Metadata-Version: 2.4
Name: exclip
Version: 1.1
Summary: A wrapper package for CLIP, providing explanations for how the model compares images and captions.
Author-email: Lucas Moeller <lucasmoeller@icloud.com>, Pascal Tilli <pascal.tilli@ims.uni-stuttgart>
Project-URL: Homepage, https://github.com/lucasmllr/exCLIP
Project-URL: Bug Tracker, https://github.com/lucasmllr/exCLIP/issues
Classifier: Programming Language :: Python :: 3
Classifier: License :: OSI Approved :: MIT License
Classifier: Operating System :: OS Independent
Requires-Python: >=3.11
Description-Content-Type: text/markdown
License-File: LICENSE
Requires-Dist: numpy
Requires-Dist: torch
Requires-Dist: torchvision
Requires-Dist: tqdm
Requires-Dist: matplotlib
Requires-Dist: pillow
Requires-Dist: opencv-python
Requires-Dist: ftfy
Requires-Dist: regex
Requires-Dist: ipykernel
Requires-Dist: open_clip_torch
Dynamic: license-file

# exCLIP
This repository contains the code for the **TMLR'25** paper [*Explaining Caption-Image Interactions in CLIP Models with Second-Order Attributions*](https://openreview.net/forum?id=HUUL19U7HP).

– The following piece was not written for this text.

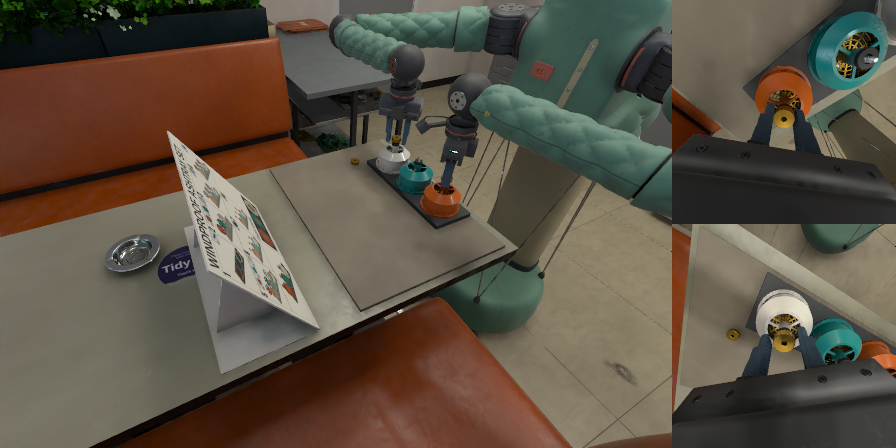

We are still working on cleaning up the code to make it easily accessible and will be updating this repo over the next couple of days.
To stay tuned, we would be glad if you leave a star! 🤩

## Contribution

Our method enables to look into which part of a caption and an image CLIP matches.
We can make arbitrary selections over spans in captions and see which image regions correspond to them or vice versa.
This is demonstrated in the follwing plot.

![example](examples/demo_plot.png)

In the top row, we select spans in captions (yellow) and see what they correspond to in the image above. In the bottom row, we select bounding-boxes in the image (yellow) and see what they correspond to in the caption below. Heatmaps in both images and captions are red for positive and blue for negative values.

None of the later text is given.